2. line 9-10, 14-15: bfs and list reversal of n nodes takes $\mathcal{O}(n)$ times.
3. line 18-49: The loop runs n times. The variable assignments, comparisons, `max()`, array access and data member access take constant times. So, the loop takes $\mathcal{O}(n)$ times.
Therefore, the algorithm takes $\mathcal{O}(n)$ times.
### Question 2
#### Definition
Let P[i, j] be the length of longest possible increasing path ended at position (i, j).
#### Recurrence
**Base Case:**
M[0,j] and M[j,0] = ∞ $\forall i,j \in [0,n]$.
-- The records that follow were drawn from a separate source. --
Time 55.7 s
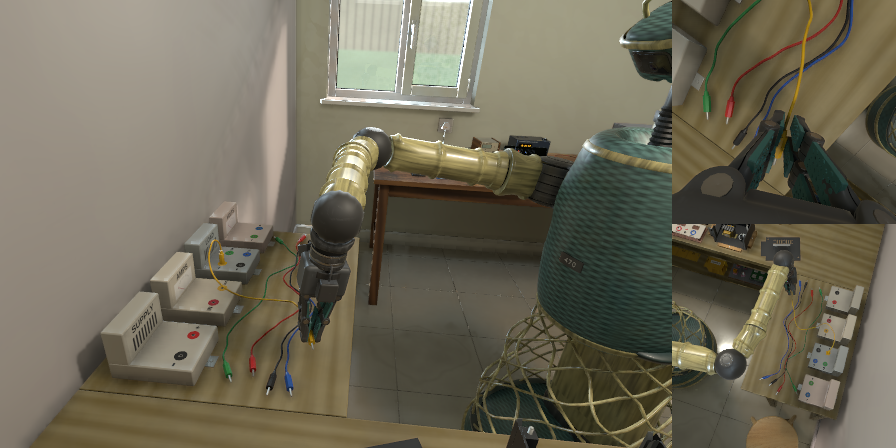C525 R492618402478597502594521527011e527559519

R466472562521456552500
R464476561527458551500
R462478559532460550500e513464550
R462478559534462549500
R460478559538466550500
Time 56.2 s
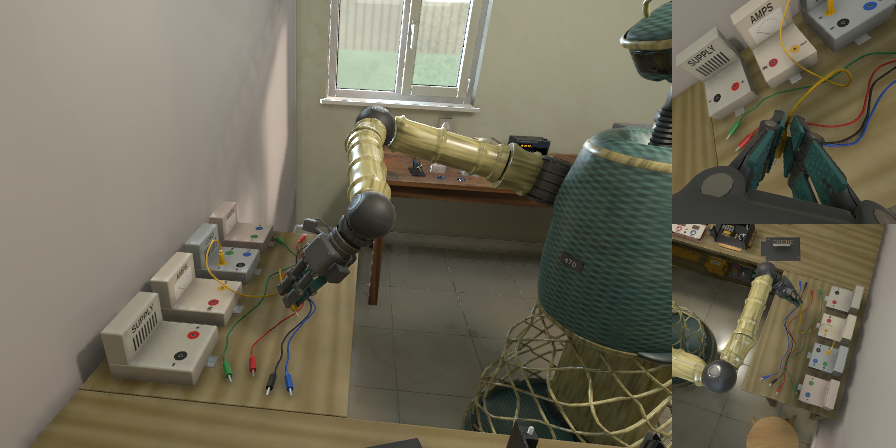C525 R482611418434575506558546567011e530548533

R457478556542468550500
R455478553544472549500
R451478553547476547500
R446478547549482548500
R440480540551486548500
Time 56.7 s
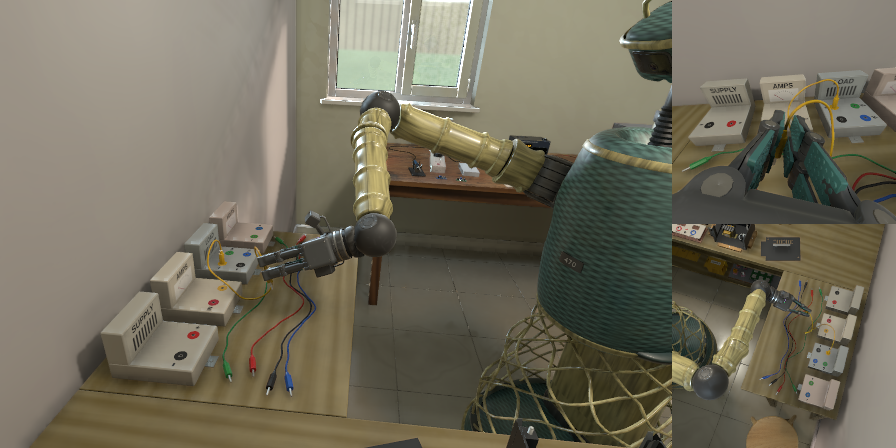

The base case is set at infinity such that the cell cannot be reached outside the boundary.
**Recursive cases:**
**Case 1:** $M[i,j] > M[i-1,j]$ and $M[i,j] > M[i,j-1]$
M[i,j] can be reached from the left or the top.
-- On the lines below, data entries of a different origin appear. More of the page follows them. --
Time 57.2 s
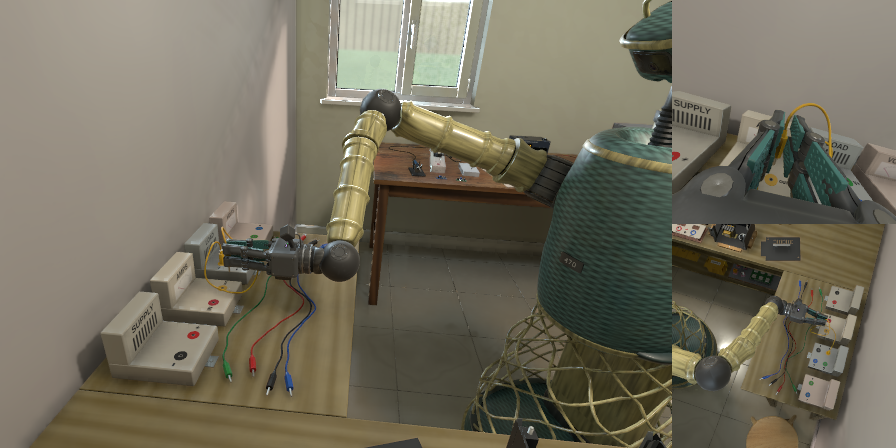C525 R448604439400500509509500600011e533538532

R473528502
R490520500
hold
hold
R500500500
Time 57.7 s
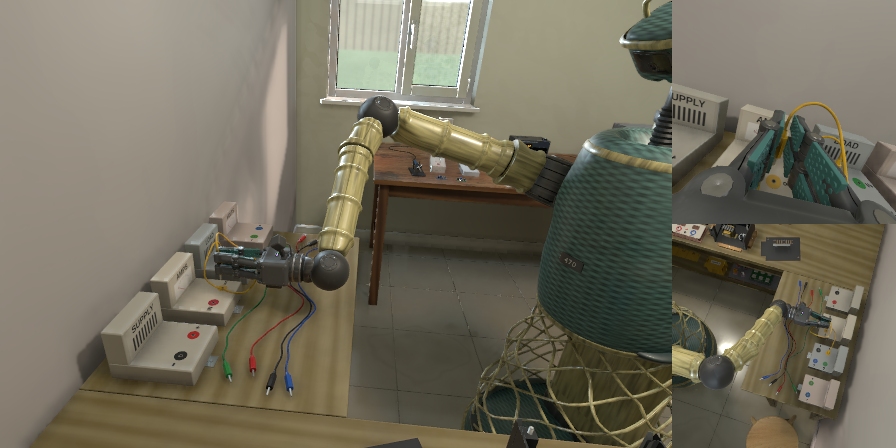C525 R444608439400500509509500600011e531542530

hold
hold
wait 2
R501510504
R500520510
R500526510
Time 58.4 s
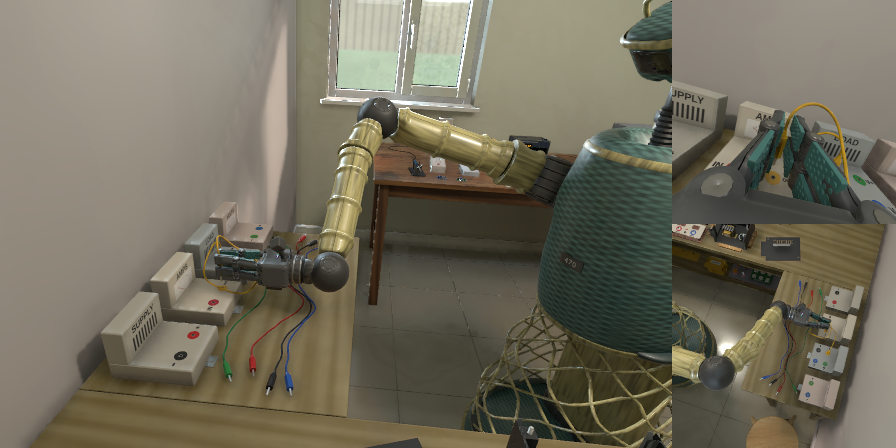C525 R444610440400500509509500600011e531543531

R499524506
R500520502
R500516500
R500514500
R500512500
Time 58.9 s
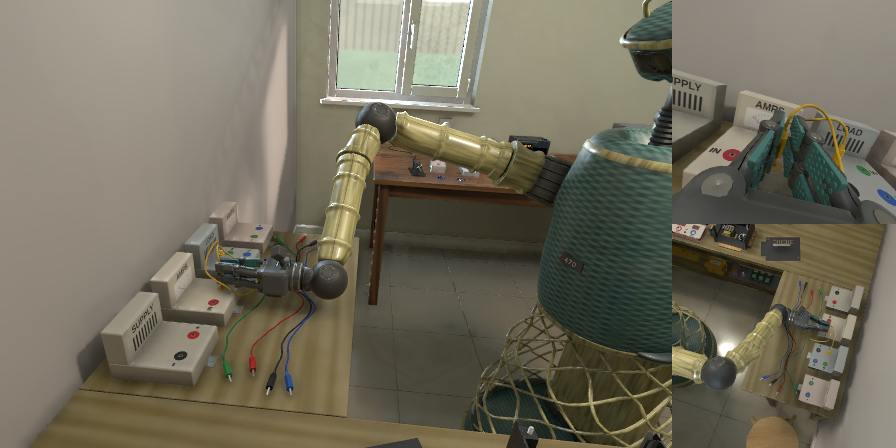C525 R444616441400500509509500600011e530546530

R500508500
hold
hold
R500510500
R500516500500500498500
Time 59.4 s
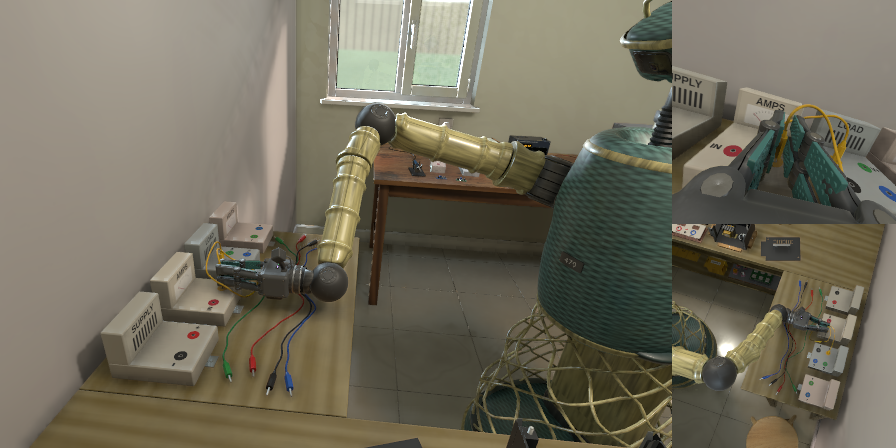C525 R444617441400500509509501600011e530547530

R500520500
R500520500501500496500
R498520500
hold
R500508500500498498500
Therefore, the longest path length ended at M[i,j] is max{P[i-1,j],P[i,j-1]} + 1. And it can be reached by extending the longest path from M[i-1,j] or M[i,j-1], whichever is longer.
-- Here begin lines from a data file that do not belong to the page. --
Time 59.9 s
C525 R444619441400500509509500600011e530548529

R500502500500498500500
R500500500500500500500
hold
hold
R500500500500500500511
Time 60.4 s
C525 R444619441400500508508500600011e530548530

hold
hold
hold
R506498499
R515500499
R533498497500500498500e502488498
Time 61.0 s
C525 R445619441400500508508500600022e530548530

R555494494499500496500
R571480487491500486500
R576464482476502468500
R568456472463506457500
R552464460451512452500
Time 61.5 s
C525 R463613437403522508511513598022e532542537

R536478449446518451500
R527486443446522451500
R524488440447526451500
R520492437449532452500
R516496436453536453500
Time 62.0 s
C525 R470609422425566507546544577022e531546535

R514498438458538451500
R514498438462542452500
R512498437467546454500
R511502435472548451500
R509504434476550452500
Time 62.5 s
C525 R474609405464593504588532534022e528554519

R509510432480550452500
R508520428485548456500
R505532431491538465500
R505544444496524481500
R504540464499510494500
**Case 2:** $M[i,j] > M[i-1,j]$ and $M[i,j] \leq M[i,j-1]$
M[i,j] can only be reached from the top.
Therefore, the longest path length ended at M[i,j] is P[i-1,j] + 1. The path extends the optimal solution at M[i-1,j] to one further down.
**Case 3:** $M[i,j] \leq M[i-1,j]$ and $M[i,j] > M[i,j-1]$
M[i,j] can only be reached from the left.
Therefore, the longest path length ended at M[i,j] is P[i,j-1] + 1. The path extends the optimal solution at M[i,j-1] to one further right.
**Case 4:** $M[i,j] \leq M[i-1,j]$ and $M[i,j] \leq M[i,j-1]$
M[i,j] cannot be reached from the left or the top. Therefore, no other paths can stop at M[i,j], except the path that only contains itself. P[i,j] = 1 and the path is [M[i,j]]
***Combinition of four cases:***
Since we are solving the problem from top-to-bottom, left-to-right, the previous optimal results for use in $P[i,j]$ are available.
$P[i,j] = \left\{ \begin{array}{rcl}
\max\{P[i,j-1], P[i-1,j]\} & \text{if} & M[i,j] > M[i-1,j] \text{ and } M[i,j] > M[i,j-1] \\
P[i-1,j] + 1 & \text{if} & M[i,j] > M[i-1,j] \text{ and } M[i,j] \leq M[i,j-1] \\
P[i,j-1] + 1 & \text{if} & M[i,j] \leq M[i-1,j] \text{ and } M[i,j] > M[i,j-1] \\
1 & \text{if} & M[i,j] \leq M[i-1,j] \text{ and } M[i,j] \leq M[i,j-1]
\end{array} \right.$
#### Reconstructing the optimal solution
Then, we can find the ending point of the longest path and track the path back.
We first locate the the location (i, j) where the maximum path is ended at and add it to the resulting array `output`. - (\*)
Then we repeat the following steps after until P[i,j] = 1, i.e. the start of the path.
1. Determine where the current cell is reached from.
**Case 1:** if P[i-1,j] = P[i,j] - 1 and M[i-1,j] < M[i,j]
We can say that the path is extended from the top, and we trace back to the element above. i.e. i <- i - 1
**Case 2:** if P[i,j-1] = P[i,j] - 1 and M[i,j-1] < M[i,j] and Case 1 is not satisfied
We can say that the path is extended from the left, and we trace back to the left element. i.e. j <- j - 1
2. Add the previous cell to the output.
We add M[i,j] to the front of the output array.
Note that the two cases are collectively exhausive as the path ended at M[i,j] must come from either top or left.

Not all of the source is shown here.